At the doorway of the kitchen, Severus stopped. "Maybe you should warn Ron about that cold. I hate being ill and I'm not a good patient. Good night, Rommie, and thank you. I will think about what you've said."

It was easier said than done. For the first few days after he got out of bed, Ron's energy levels were not high and Severus hovered close by in case of anything. Ron fell asleep after any activity and didn't protest very hard when Severus insisted that he nap in the afternoons.

Rommie made her family happy by asking them to keep the children for a few days as well as staying away. Noisy and boisterous as they were, they were very understanding when she and Charlie explained about Ron and his need for quiet. Charlie came home, and spent the evenings quietly talking with his brother and Severus.

A fortnight after Ron got out of bed, with everyone's best wishes, lots of hugs and kisses, sidecar packed tight with gifts for them and all the Weasleys, Severus and Ron along with the Harley began the trip home in easy apparating stages. Severus made use of Howe's list of wizards for stop-overs and never stayed more than a night, always very watchful of Ron's energy levels. Miss Jones and Howe were waiting for them at the warehouse when they apparated in it. Howe had, at Severus's request, removed all wards until they arrived safely.
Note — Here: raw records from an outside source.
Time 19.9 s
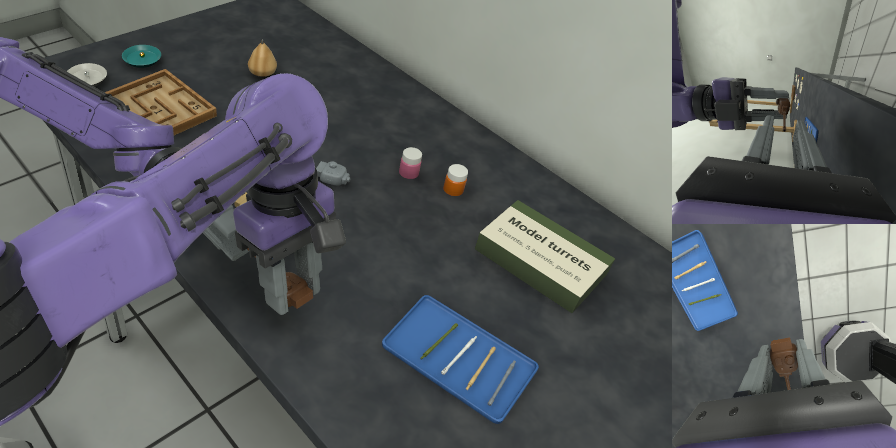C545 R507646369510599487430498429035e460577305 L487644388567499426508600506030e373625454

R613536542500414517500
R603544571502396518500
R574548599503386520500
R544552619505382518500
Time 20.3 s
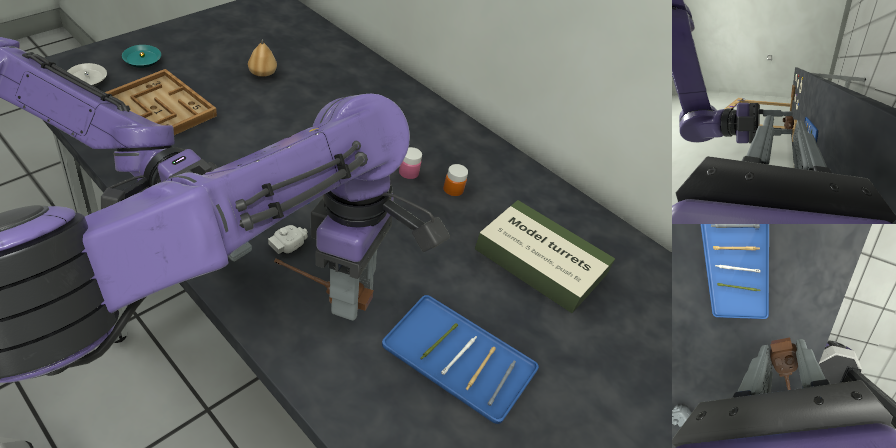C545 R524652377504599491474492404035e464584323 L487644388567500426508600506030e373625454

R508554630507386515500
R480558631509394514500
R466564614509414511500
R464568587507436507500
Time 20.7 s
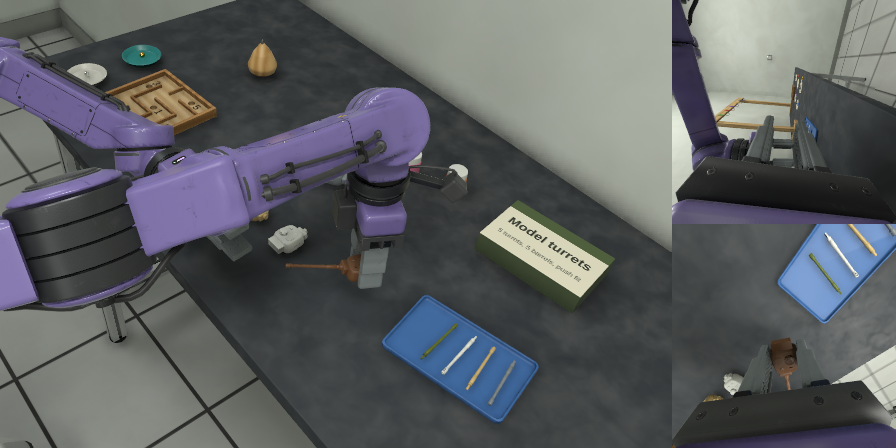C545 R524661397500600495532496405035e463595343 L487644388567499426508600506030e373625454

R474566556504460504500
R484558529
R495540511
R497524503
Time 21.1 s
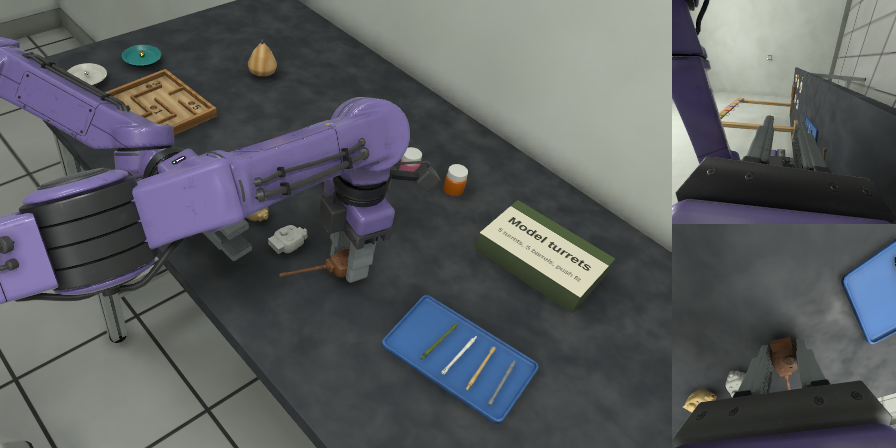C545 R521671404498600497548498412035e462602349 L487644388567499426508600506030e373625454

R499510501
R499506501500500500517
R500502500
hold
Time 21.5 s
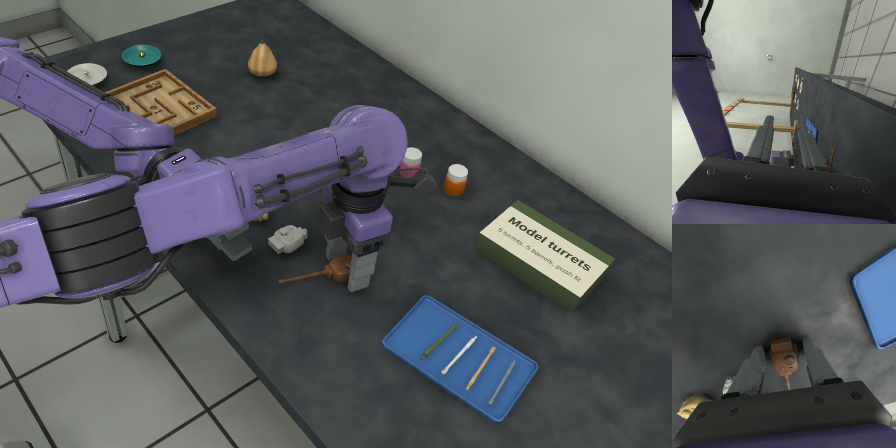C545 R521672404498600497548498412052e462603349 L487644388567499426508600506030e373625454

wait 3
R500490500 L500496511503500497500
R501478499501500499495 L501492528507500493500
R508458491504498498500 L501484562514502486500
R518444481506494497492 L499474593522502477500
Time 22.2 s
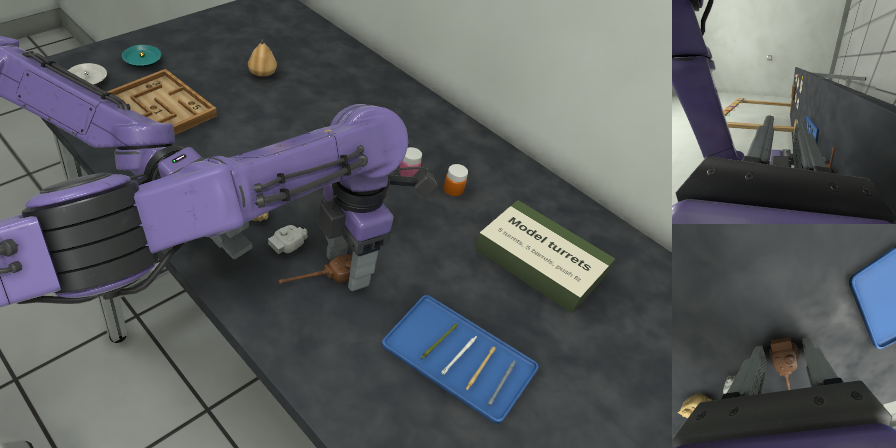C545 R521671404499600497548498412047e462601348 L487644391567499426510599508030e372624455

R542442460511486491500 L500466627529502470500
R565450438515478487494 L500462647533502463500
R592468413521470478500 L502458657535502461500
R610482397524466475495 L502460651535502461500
There were quick greetings and promises to get together for hearing all about their travels, then Howe restored all the wards before leaving with Miss Jones to disapparate back to his office from her house.
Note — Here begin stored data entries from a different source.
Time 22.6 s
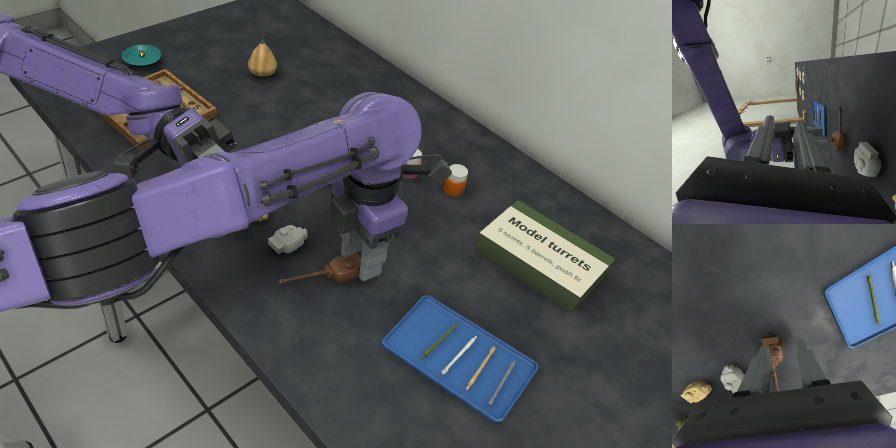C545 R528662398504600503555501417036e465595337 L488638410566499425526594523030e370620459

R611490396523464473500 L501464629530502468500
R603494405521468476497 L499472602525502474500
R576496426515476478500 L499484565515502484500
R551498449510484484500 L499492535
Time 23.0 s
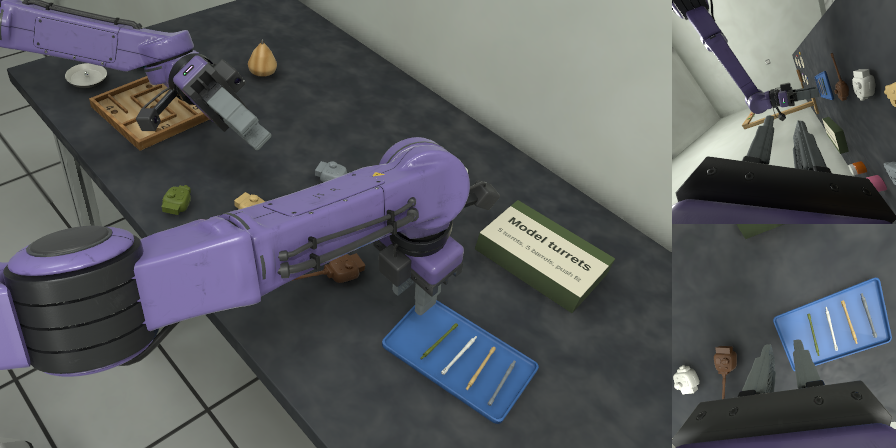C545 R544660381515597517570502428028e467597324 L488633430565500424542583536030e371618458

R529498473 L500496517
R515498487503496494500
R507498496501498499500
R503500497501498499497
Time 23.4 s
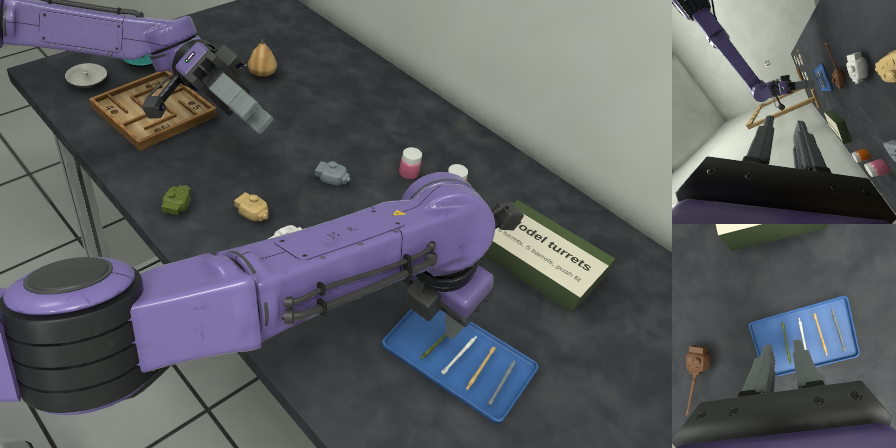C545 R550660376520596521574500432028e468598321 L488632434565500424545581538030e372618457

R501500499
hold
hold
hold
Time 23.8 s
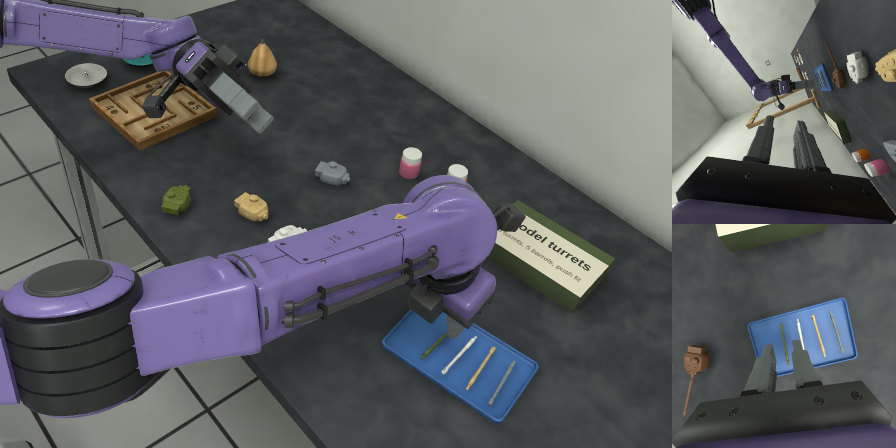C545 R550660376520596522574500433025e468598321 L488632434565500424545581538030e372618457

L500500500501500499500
So five months after they had taken off, Severus and Ron slept in their own bed once more.

Two days later, the doorbell rang in warning and Miss Jones, accompanied by Minerva McGonagall and Poppy Pomfrey, came visiting. While Severus was invited to join the cousins in the food bank office for some gossip, Pomfrey examined Ron from top to bottom, inside and out. Afterwards, they all sat around the kitchen table, eating treats sent by the house elves who had heard about Ron's being ill, and drinking tea. Pomfrey pronounced Ron well enough but glared at Severus. "I think both of you need to rest a little before you set off on yet another adventure. Severus, you could stand to lose those circles under your eyes. And both of you need to gain a few pounds. Some good, solid British food is what you need. All that foreign stuff is interesting, but it's not what British wizards need to put meat on their bones."


Severus did catch a cold at Christmas. He did get caught in a rainstorm coming back from the library with books for Ron. All because Ron had decided to return to school and try to finish his last year.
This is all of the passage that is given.